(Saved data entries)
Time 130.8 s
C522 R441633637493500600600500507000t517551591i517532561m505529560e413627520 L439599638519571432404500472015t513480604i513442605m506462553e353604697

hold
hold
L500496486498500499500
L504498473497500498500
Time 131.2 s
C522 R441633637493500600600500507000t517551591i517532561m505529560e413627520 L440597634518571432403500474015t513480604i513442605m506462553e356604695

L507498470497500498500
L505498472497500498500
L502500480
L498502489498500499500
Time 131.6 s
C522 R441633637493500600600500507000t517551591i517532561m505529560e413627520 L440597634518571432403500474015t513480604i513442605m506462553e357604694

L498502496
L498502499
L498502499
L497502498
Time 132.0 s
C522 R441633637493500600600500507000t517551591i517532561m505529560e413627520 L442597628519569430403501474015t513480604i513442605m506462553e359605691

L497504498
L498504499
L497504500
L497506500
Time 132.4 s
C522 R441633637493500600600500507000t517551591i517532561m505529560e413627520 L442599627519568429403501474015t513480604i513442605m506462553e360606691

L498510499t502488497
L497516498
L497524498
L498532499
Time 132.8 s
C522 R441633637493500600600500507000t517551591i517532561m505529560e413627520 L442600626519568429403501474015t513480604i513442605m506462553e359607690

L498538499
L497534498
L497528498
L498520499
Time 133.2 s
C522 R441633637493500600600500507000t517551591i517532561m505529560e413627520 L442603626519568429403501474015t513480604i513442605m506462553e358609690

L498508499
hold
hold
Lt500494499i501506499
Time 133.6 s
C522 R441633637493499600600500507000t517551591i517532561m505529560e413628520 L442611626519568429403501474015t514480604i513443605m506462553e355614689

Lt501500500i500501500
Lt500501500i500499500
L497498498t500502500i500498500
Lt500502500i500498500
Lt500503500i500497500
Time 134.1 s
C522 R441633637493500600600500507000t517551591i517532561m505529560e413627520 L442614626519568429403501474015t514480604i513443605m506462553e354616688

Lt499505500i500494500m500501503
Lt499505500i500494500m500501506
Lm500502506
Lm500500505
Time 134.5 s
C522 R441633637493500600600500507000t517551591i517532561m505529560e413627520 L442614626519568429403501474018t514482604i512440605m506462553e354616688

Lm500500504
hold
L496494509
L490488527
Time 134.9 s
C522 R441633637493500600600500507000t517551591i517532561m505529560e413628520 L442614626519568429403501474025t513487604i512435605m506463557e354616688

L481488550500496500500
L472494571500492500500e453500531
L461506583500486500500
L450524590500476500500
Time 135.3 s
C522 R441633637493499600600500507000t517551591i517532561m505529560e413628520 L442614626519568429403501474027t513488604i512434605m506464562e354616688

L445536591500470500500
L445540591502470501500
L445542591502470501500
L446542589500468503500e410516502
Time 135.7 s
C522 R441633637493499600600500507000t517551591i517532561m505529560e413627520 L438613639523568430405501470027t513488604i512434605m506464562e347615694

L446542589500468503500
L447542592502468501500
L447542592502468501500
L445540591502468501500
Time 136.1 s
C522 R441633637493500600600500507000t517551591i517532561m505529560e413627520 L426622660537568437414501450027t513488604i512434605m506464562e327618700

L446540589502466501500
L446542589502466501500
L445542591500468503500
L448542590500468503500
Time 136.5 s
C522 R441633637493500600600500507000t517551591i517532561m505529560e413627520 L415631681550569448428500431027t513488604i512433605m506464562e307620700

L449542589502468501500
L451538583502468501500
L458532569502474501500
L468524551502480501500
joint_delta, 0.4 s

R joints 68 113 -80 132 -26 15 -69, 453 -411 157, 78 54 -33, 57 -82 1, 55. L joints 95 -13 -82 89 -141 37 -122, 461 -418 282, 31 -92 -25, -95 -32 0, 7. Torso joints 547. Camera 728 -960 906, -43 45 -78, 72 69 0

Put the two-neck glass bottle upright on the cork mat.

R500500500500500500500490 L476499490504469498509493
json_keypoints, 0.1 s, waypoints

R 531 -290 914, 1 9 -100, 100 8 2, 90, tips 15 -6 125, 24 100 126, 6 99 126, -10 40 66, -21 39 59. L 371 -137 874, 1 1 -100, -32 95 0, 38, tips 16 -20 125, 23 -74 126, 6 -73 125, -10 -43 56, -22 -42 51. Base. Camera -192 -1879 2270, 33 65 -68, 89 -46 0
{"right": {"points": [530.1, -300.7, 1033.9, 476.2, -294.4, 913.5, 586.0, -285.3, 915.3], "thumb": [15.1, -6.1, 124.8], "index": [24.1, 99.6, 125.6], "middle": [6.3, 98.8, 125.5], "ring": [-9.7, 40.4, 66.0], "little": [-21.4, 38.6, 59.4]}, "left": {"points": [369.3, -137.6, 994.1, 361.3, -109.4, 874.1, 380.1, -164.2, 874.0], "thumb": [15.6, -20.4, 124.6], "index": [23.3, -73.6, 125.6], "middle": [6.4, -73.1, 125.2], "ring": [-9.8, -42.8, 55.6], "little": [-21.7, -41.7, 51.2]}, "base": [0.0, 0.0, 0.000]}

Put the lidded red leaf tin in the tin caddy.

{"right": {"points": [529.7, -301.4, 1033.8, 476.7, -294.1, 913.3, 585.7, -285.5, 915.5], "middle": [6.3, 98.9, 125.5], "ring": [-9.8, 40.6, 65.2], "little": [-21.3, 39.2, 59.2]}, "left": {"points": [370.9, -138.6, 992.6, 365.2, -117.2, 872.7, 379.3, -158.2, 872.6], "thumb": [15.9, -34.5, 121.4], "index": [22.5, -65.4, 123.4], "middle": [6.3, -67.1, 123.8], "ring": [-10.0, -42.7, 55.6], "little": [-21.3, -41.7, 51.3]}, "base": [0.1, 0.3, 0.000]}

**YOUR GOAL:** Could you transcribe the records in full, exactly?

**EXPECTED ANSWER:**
Time 130.8 s
C522 R441633637493500600600500507000t517551591i517532561m505529560e413627520 L439599638519571432404500472015t513480604i513442605m506462553e353604697

hold
hold
L500496486498500499500
L504498473497500498500
Time 131.2 s
C522 R441633637493500600600500507000t517551591i517532561m505529560e413627520 L440597634518571432403500474015t513480604i513442605m506462553e356604695

L507498470497500498500
L505498472497500498500
L502500480
L498502489498500499500
Time 131.6 s
C522 R441633637493500600600500507000t517551591i517532561m505529560e413627520 L440597634518571432403500474015t513480604i513442605m506462553e357604694

L498502496
L498502499
L498502499
L497502498
Time 132.0 s
C522 R441633637493500600600500507000t517551591i517532561m505529560e413627520 L442597628519569430403501474015t513480604i513442605m506462553e359605691

L497504498
L498504499
L497504500
L497506500
Time 132.4 s
C522 R441633637493500600600500507000t517551591i517532561m505529560e413627520 L442599627519568429403501474015t513480604i513442605m506462553e360606691

L498510499t502488497
L497516498
L497524498
L498532499
Time 132.8 s
C522 R441633637493500600600500507000t517551591i517532561m505529560e413627520 L442600626519568429403501474015t513480604i513442605m506462553e359607690

L498538499
L497534498
L497528498
L498520499
Time 133.2 s
C522 R441633637493500600600500507000t517551591i517532561m505529560e413627520 L442603626519568429403501474015t513480604i513442605m506462553e358609690

L498508499
hold
hold
Lt500494499i501506499
Time 133.6 s
C522 R441633637493499600600500507000t517551591i517532561m505529560e413628520 L442611626519568429403501474015t514480604i513443605m506462553e355614689

Lt501500500i500501500
Lt500501500i500499500
L497498498t500502500i500498500
Lt500502500i500498500
Lt500503500i500497500
Time 134.1 s
C522 R441633637493500600600500507000t517551591i517532561m505529560e413627520 L442614626519568429403501474015t514480604i513443605m506462553e354616688

Lt499505500i500494500m500501503
Lt499505500i500494500m500501506
Lm500502506
Lm500500505
Time 134.5 s
C522 R441633637493500600600500507000t517551591i517532561m505529560e413627520 L442614626519568429403501474018t514482604i512440605m506462553e354616688

Lm500500504
hold
L496494509
L490488527
Time 134.9 s
C522 R441633637493500600600500507000t517551591i517532561m505529560e413628520 L442614626519568429403501474025t513487604i512435605m506463557e354616688

L481488550500496500500
L472494571500492500500e453500531
L461506583500486500500
L450524590500476500500
Time 135.3 s
C522 R441633637493499600600500507000t517551591i517532561m505529560e413628520 L442614626519568429403501474027t513488604i512434605m506464562e354616688

L445536591500470500500
L445540591502470501500
L445542591502470501500
L446542589500468503500e410516502
Time 135.7 s
C522 R441633637493499600600500507000t517551591i517532561m505529560e413627520 L438613639523568430405501470027t513488604i512434605m506464562e347615694

L446542589500468503500
L447542592502468501500
L447542592502468501500
L445540591502468501500
Time 136.1 s
C522 R441633637493500600600500507000t517551591i517532561m505529560e413627520 L426622660537568437414501450027t513488604i512434605m506464562e327618700

L446540589502466501500
L446542589502466501500
L445542591500468503500
L448542590500468503500
Time 136.5 s
C522 R441633637493500600600500507000t517551591i517532561m505529560e413627520 L415631681550569448428500431027t513488604i512433605m506464562e307620700

L449542589502468501500
L451538583502468501500
L458532569502474501500
L468524551502480501500
joint_delta, 0.4 s

R joints 68 113 -80 132 -26 15 -69, 453 -411 157, 78 54 -33, 57 -82 1, 55. L joints 95 -13 -82 89 -141 37 -122, 461 -418 282, 31 -92 -25, -95 -32 0, 7. Torso joints 547. Camera 728 -960 906, -43 45 -78, 72 69 0

Put the two-neck glass bottle upright on the cork mat.

R500500500500500500500490 L476499490504469498509493
json_keypoints, 0.1 s, waypoints

R 531 -290 914, 1 9 -100, 100 8 2, 90, tips 15 -6 125, 24 100 126, 6 99 126, -10 40 66, -21 39 59. L 371 -137 874, 1 1 -100, -32 95 0, 38, tips 16 -20 125, 23 -74 126, 6 -73 125, -10 -43 56, -22 -42 51. Base. Camera -192 -1879 2270, 33 65 -68, 89 -46 0
{"right": {"points": [530.1, -300.7, 1033.9, 476.2, -294.4, 913.5, 586.0, -285.3, 915.3], "thumb": [15.1, -6.1, 124.8], "index": [24.1, 99.6, 125.6], "middle": [6.3, 98.8, 125.5], "ring": [-9.7, 40.4, 66.0], "little": [-21.4, 38.6, 59.4]}, "left": {"points": [369.3, -137.6, 994.1, 361.3, -109.4, 874.1, 380.1, -164.2, 874.0], "thumb": [15.6, -20.4, 124.6], "index": [23.3, -73.6, 125.6], "middle": [6.4, -73.1, 125.2], "ring": [-9.8, -42.8, 55.6], "little": [-21.7, -41.7, 51.2]}, "base": [0.0, 0.0, 0.000]}

Put the lidded red leaf tin in the tin caddy.

{"right": {"points": [529.7, -301.4, 1033.8, 476.7, -294.1, 913.3, 585.7, -285.5, 915.5], "middle": [6.3, 98.9, 125.5], "ring": [-9.8, 40.6, 65.2], "little": [-21.3, 39.2, 59.2]}, "left": {"points": [370.9, -138.6, 992.6, 365.2, -117.2, 872.7, 379.3, -158.2, 872.6], "thumb": [15.9, -34.5, 121.4], "index": [22.5, -65.4, 123.4], "middle": [6.3, -67.1, 123.8], "ring": [-10.0, -42.7, 55.6], "little": [-21.3, -41.7, 51.3]}, "base": [0.1, 0.3, 0.000]}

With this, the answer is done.